Bajo el título ‘Logroño, imagen latente (175 años de fotografía en Logroño)’, el Ayuntamiento capitalino acoge hasta el 1 de febrero una exposición de daguerrotipos, ambrotipos, ferrotipos, calotipos, albúminas, colodiones, postales, estampas, impresiones en periódicos y revistas… que reúne en 150 instantáneas el pasado de la ciudad.

En un ingente trabajo de recopilación, documentación y restauración a lo largo de las tres últimas décadas, la Casa de la Imagen resume –difícil tarea, sin duda– obras de arte de grandes fotógrafos riojanos y foráneos de lo que un día fue y hoy ya no es; desde la más antigua, una casi irreconocible plaza de San Bartolomé (1864), hasta el recuerdo del primer concejo democrático de la capital riojana (1979), tomada en el Palacio de los Chapiteles. La muestra se completa, además, con el documental titulado ‘La película de nuestra historia’, un bucle visual y sonoro que descubre aspectos inéditos de aquella ciudad provinciana, que hoy es capital de comunidad autónoma, pero que sigue sin sacudirse la vitola de provinciana.

“La fotografía es testigo de la historia y de la evolución de la ciudad, un instrumento que nos ha permitido conocer cómo era Logroño, qué ocurrió y conocer a sus pobladores en otros años y que nos sirve como herramienta a día de hoy para planificar el futuro y promocionar la ciudad fuera de sus fronteras”, ha pontificado la alcaldesa Cuca Gamarra.

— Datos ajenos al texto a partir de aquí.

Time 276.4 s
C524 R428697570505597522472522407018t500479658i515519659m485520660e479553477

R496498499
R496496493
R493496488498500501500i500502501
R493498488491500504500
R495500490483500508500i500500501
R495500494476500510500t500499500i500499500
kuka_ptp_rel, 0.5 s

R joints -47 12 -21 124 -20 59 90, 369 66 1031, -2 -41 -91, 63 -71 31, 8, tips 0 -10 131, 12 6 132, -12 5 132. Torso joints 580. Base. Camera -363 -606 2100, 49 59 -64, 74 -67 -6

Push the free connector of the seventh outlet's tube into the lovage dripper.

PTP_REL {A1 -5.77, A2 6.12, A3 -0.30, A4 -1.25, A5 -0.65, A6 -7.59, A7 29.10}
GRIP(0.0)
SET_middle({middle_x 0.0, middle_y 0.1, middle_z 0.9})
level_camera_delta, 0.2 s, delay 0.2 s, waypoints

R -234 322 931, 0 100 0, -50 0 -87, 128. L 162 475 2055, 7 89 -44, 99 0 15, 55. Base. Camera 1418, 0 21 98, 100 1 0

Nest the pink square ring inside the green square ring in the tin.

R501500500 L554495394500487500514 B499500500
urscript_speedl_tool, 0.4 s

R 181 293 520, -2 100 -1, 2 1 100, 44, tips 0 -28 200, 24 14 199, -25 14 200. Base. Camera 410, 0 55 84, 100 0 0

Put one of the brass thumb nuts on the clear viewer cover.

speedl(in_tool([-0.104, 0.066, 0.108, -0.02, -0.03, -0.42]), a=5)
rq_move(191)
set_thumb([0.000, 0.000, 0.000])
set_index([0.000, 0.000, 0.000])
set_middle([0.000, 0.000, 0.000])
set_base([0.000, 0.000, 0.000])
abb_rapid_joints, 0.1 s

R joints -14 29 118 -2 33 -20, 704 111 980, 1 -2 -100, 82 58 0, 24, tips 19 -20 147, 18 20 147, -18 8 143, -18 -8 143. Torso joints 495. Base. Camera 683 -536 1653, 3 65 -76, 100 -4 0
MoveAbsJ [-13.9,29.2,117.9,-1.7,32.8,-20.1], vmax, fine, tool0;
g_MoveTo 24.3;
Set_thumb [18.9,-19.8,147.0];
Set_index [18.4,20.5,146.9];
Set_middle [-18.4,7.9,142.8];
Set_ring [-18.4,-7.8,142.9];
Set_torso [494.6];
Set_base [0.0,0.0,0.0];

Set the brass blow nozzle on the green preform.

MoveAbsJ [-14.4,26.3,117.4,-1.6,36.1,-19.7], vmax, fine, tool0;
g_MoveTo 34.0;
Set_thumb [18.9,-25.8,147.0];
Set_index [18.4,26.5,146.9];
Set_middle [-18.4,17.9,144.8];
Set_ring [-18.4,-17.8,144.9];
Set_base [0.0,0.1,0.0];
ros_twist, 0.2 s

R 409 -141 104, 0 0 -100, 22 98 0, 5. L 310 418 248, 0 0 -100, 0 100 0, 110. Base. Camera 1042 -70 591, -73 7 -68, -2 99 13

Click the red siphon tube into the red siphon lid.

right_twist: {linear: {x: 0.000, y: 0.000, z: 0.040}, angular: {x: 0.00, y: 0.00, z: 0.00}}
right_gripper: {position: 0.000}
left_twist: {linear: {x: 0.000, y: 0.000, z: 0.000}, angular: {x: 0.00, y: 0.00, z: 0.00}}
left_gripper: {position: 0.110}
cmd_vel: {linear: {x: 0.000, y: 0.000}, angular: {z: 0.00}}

Y tiene razón. A este paso, la fotografía no sólo va a ser “testigo de la historia” sino, prácticamente, su única seña de identidad. Desde que Louis Daguerre presentara su invento en el París de 1839, Logroño ha perdido más de la mitad de su patrimonio histórico-artístico, ante la pasividad de la mayor parte de las autoridades que han gobernado desde entonces. La casa del ‘reloj Bergerón’, en Bretón de los Herreros 2, y el edificio de Gran Vía 21 son las siguientes víctimas. Eso sí, quedarán en inmortalizados en papel fotográfico.